[Gluster-users] Glusterfs-2 locks/hangs on EC2/vtun setup
Simon Detheridge
simon at widgit.com
Wed May 13 14:20:44 UTC 2009
Hi all,
I'm trying to get a glusterfs cluster working inside Amazon's EC2. I'm using the official ubuntu 8.10 images.
I've compiled glusterfs-2, but I'm using the in-kernel fuse module as the instances run 2.6.27-3, and the fuse module from glusterfs won't compile against something that recent.
For my test setup I'm trying to get AFR working over two servers, with another server as a client.
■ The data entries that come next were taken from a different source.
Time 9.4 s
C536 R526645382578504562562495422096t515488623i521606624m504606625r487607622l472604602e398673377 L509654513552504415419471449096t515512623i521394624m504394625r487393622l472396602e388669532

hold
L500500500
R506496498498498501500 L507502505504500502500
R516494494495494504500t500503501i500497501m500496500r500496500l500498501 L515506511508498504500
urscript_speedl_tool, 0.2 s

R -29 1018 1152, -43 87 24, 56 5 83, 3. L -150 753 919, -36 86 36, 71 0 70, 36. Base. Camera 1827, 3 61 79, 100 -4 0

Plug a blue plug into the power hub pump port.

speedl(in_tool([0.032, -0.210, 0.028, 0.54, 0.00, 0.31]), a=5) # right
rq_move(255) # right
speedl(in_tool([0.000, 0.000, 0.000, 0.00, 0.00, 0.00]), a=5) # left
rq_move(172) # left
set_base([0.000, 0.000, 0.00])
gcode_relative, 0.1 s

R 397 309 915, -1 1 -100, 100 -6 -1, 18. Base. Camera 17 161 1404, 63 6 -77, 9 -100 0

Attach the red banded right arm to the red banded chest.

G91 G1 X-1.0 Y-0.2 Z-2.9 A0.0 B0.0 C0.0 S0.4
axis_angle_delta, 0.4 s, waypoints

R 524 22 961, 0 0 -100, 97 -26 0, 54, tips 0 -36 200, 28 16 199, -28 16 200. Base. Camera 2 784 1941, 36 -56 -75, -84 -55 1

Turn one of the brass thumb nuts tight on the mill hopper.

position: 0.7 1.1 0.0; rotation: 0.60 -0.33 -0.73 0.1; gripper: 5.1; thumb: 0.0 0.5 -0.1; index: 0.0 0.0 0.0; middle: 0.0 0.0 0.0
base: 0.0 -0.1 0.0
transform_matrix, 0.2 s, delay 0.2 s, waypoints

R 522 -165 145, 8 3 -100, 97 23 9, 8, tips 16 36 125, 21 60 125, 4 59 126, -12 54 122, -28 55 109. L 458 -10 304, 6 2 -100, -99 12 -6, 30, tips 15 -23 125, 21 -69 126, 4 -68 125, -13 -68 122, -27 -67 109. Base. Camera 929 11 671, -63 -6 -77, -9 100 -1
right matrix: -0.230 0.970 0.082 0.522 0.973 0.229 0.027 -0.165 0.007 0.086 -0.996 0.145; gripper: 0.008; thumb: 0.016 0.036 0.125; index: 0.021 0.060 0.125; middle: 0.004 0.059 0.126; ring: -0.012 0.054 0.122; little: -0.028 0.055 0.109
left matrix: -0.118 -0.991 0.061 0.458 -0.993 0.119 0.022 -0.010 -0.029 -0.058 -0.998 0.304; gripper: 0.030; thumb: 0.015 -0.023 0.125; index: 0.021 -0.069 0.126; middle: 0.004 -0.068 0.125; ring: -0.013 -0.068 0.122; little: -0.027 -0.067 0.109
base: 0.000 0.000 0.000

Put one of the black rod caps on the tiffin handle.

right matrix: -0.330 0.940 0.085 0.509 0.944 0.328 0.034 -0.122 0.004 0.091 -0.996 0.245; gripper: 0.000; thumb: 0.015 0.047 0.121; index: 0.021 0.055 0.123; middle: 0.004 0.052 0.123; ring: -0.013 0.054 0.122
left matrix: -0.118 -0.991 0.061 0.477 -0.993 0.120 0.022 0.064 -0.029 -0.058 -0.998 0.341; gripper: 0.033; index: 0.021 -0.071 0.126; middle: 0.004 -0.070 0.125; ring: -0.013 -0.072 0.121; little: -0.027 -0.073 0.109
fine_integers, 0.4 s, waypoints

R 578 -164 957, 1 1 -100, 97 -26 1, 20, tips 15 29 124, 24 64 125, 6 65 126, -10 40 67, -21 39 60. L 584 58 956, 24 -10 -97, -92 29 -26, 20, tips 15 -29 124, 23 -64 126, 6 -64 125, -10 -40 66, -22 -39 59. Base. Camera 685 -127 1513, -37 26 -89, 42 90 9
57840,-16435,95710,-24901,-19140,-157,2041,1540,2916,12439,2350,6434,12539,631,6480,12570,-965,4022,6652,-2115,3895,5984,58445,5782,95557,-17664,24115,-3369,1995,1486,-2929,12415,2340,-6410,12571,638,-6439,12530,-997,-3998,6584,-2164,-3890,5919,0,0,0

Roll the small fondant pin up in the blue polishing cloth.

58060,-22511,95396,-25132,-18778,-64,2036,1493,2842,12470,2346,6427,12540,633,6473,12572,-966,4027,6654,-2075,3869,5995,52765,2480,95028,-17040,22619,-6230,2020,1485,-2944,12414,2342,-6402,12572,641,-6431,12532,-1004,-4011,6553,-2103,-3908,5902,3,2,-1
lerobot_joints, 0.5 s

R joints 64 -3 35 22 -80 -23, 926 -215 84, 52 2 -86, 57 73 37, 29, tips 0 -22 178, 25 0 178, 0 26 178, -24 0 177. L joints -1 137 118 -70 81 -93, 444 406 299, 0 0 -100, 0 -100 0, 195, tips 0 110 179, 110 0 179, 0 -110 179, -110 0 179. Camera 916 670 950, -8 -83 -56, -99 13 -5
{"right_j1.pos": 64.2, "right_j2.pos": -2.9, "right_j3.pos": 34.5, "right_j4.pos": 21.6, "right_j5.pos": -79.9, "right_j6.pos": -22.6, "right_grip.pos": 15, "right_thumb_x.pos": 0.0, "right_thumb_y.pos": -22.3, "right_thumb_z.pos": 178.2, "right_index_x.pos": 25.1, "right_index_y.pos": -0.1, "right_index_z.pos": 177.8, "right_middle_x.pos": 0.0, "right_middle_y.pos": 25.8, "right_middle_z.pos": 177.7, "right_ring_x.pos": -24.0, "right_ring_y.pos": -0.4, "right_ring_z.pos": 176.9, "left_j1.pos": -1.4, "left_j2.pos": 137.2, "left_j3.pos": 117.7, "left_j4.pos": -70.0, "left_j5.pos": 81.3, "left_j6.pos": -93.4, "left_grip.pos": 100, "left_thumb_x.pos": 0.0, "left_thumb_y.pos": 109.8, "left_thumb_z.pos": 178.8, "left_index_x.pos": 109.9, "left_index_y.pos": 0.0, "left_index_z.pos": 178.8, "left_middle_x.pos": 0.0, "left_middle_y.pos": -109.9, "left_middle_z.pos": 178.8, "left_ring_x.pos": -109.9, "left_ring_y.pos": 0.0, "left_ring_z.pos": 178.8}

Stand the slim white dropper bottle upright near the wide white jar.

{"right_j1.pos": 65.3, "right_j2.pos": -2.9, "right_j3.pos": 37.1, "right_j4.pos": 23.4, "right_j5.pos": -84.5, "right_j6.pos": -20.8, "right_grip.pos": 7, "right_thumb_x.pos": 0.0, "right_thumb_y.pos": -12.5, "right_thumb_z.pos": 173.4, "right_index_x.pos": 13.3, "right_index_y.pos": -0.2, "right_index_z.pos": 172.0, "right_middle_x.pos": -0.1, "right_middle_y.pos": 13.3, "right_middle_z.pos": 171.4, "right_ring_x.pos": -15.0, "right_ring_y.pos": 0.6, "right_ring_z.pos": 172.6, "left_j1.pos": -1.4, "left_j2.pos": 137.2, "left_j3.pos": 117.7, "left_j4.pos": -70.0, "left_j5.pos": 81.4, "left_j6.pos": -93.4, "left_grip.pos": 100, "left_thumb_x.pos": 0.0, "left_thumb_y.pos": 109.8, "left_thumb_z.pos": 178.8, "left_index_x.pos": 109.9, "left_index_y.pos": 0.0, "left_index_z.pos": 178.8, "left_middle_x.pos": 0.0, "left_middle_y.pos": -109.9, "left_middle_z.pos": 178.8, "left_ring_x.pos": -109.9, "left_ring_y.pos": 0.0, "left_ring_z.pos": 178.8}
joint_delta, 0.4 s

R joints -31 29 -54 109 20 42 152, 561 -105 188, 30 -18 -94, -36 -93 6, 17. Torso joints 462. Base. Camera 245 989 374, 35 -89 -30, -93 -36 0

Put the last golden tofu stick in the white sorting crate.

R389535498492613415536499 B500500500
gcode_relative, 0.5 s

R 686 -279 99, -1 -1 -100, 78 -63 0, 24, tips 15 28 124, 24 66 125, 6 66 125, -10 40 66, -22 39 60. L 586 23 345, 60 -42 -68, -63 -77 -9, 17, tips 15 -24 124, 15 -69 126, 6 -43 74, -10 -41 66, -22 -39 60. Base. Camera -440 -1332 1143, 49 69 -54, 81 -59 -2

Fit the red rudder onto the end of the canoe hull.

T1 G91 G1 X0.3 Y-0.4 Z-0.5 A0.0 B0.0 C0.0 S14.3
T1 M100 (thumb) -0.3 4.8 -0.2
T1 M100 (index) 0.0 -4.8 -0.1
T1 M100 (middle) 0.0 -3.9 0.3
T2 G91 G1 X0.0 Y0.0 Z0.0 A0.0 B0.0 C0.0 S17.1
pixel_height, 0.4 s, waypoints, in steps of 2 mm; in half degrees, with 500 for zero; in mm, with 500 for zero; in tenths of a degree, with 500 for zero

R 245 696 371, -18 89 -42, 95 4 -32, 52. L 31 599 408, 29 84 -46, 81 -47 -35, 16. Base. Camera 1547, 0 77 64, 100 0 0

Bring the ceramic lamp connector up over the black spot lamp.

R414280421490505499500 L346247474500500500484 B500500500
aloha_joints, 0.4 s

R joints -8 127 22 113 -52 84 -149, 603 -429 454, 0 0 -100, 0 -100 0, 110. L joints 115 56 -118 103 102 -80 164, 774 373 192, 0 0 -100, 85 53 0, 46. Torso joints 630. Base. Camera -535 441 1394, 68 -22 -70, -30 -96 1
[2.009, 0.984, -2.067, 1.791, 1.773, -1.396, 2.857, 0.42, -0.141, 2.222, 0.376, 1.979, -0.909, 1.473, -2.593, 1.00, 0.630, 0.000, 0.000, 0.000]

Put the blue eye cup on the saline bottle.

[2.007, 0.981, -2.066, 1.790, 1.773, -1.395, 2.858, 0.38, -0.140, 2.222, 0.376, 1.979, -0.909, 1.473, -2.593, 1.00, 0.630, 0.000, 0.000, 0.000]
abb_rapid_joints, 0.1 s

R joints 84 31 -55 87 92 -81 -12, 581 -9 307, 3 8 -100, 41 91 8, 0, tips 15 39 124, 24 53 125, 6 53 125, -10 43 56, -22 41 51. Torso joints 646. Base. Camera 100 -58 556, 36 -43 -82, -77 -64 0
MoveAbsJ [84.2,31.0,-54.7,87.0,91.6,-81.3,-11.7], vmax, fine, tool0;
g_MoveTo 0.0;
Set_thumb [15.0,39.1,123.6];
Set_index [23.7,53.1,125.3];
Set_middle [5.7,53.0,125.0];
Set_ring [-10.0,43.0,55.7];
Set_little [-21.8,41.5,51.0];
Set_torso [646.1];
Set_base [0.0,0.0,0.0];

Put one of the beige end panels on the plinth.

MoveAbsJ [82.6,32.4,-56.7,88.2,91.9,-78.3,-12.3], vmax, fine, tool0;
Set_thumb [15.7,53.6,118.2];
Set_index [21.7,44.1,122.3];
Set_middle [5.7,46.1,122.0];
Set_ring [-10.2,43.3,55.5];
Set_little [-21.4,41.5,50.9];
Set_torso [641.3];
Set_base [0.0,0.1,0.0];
All 3 servers have the glusterfs volume mounted.
After a few hours, the mounted volume on all three servers locks. ls'ing a directory on the volume, or typing "df -h" hangs, and won't even 'kill -9'. I have to umount --force the glusterfs volume to get ls or df to terminate.
The images communicate with each other over vtun-based tunnels, which I've set up to provide a predictable IP addressing system between the nodes. (IPs assigned by amazon are random.)
The logs don't show anything useful. The last thing it tells me about is the handshake that took place a few hours ago.
I disabled the performance translators on the clients, but forgot to do so on the server, so I'm currently running the test again with iothreads disabled on the server, and also "mount -o log-level=DEBUG" on the client.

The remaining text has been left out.